Он отошел и даже отвернулся. Дивчина начала первый куплет, который он не слыхал. Это был мазур с припевом:
Теперь ее голос чуть дрожал: она не привыкла петь при посторонних.
– Как тебя зовут? – спросил он, когда песня кончилась.
– Ганна Думашева, – ответила она чуть слышно, – каретника Думаша дочь… Хотите, еще спою?
Она опять подвинулась и прислонилась к стволу явора, лапоть с крючком упал на землю.
– Не надо, – сказала она, видя что он наклонился, – я сама подниму.
Песня, которую она пела, была заунывна и однообразна. Но она тронула Фридерика еще сильнее, чем первая. То была думка про весну, невыразимо грустная. Но чем дольше пела девочка, тем лучше он понимал эту грусть. Он и сам испытывал ее ранней весной. Смутное, сладкое чувство, которое поляки называют Zal – тоска, смешанная с надеждой. Стремление вдаль – и любовь к родному краю, не позволяющая покинуть его…
Ганка остановилась. Но не оттого, что у нее прервался голос. Так подсказывала сама песня: жаль хаты, речки, косматого дуба, любимого сокола, – и не знаешь, чего больше жаль, на чем остановить прощальный взгляд…
– Ты часто здесь гуляешь? («Боже мой, какой глупый вопрос!»)

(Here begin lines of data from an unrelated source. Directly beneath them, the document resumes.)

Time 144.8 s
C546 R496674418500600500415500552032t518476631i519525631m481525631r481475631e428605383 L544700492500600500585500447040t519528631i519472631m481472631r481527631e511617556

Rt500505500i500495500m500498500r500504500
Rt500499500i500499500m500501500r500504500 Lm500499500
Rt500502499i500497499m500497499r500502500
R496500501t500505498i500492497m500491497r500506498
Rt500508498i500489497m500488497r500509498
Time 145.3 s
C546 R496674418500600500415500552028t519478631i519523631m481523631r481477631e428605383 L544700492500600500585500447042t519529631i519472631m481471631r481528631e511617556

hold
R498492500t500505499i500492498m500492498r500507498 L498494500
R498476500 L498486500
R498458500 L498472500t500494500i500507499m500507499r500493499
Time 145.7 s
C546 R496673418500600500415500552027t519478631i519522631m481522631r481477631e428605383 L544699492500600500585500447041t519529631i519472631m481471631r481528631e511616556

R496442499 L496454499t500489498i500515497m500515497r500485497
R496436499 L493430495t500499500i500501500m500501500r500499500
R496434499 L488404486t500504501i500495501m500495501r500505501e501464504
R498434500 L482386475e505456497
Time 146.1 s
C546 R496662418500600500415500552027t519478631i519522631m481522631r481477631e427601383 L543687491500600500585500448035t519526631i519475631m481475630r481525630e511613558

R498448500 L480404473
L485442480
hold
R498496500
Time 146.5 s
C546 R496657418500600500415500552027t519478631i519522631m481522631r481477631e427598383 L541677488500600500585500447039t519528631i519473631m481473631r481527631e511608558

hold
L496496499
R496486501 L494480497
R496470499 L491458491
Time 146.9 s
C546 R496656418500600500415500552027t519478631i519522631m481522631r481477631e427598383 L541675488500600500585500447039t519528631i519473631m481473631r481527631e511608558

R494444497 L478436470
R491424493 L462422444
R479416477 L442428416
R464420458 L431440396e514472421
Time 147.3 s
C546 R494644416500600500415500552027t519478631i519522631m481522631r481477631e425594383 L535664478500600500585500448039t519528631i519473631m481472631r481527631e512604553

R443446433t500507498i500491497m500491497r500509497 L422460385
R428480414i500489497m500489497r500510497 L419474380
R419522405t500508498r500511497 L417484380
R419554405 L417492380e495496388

Она улыбнулась с видом превосходства.
– Где уж мне гулять! Работы много. Так только, сегодня…
Она соскочила с забора.
И опять ему показалось, что он уже давно бывал в этих местах. И песни эти слышал.
Глава одиннадцатая
Семейство Думашей было несчастливое. Мать умерла вскоре после рождения Ганки, а через год после того средняя сестра, двенадцатилетняя девочка, утонула в проруби, провалившись с ведрами под лед. С тех пор пронесся по деревне смутный слух, что Думаши – люди отмеченные, сам бог на них сердит, а с того дня, как отец, каретник Думаш, простудился и надолго слег в постель, это общее мнение утвердилось: должно быть, в его роду были великие грешники. К старшей сестре Ганки не сватались женихи. И Ганке, вероятно, предстояла та же участь молчаливой, работящей вековухи.
Но Ганка не принадлежала к числу смиренных и покорных детей божьих. Со своей обреченностью она не мирилась и ждала счастья. Но затаила обиду (сама не знала, на кого: на бога или людей) и начала сторониться своих подруг и сверстников.
В семье Ганки по целым дням молчали, и ей самой иногда казалось, что она разучилась говорить. На сердце залегла тяжесть и не проходила, только рождала скупые, злые слезы.
Облегчение наступило неожиданно.
Отцу было совсем плохо. Начиналась зима. Сестра велела Ганке набрать в лесу хвороста. Ганка с тоской поглядывала на свинцовое небо. Рассеянно собирала она хворост, то спешила, то останавливалась. Вдруг увидела на небе ясный голубой просвет и, словно повинуясь какому-то приятному воспоминанию, тихо запела. Не с ума ли сошла? Но песня успокоила ее, и она вернулась домой почти веселая.
У Ганки был тонкий слух и хорошая память. Но прежде она редко пела: ей казалось, что люди поют лишь тогда, когда у них легко на душе. Теперь же, когда песня помогла ей справиться с тоской, она постигла ее новое значение – как утешительницы и единственного друга.
При посторонних Ганка не решалась петь. У нее возникло и укрепилось суеверие, что если кто-нибудь услышит ее, она будет наказана богом. Снилось ли ей или действительно было такое предание о подруге-песне, которая утешала сиротку: «Я буду прилетать к тебе, но смотри, никто не должен знать об этом!» А сиротка предала песню, запела при других и была за это наказана.